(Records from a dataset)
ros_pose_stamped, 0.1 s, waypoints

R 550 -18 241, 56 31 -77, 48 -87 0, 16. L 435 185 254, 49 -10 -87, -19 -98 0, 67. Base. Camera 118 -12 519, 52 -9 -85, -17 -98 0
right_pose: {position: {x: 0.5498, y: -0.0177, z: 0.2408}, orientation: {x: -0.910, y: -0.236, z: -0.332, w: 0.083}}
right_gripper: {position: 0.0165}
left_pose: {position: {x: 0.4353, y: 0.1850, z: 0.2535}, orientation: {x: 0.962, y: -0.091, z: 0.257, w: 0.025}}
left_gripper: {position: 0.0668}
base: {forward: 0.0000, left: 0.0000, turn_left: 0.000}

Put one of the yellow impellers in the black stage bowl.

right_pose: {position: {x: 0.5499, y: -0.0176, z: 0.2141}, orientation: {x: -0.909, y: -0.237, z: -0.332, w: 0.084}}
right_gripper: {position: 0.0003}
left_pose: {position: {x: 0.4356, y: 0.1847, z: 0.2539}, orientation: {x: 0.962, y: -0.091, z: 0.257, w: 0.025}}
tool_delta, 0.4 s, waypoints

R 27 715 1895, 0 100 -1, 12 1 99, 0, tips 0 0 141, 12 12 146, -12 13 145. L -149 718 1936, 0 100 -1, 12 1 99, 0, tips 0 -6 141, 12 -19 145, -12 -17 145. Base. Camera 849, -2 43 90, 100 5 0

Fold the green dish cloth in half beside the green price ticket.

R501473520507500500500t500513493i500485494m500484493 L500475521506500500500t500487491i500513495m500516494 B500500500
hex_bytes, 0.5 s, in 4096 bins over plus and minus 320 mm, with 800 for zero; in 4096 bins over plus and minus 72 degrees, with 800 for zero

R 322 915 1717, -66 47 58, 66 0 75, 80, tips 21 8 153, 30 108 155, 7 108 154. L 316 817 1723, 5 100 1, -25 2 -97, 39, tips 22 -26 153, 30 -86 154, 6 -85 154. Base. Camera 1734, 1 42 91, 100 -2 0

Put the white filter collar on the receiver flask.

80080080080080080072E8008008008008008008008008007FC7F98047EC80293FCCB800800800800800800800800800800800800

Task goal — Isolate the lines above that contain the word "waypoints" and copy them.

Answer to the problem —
ros_pose_stamped, 0.1 s, waypoints
tool_delta, 0.4 s, waypoints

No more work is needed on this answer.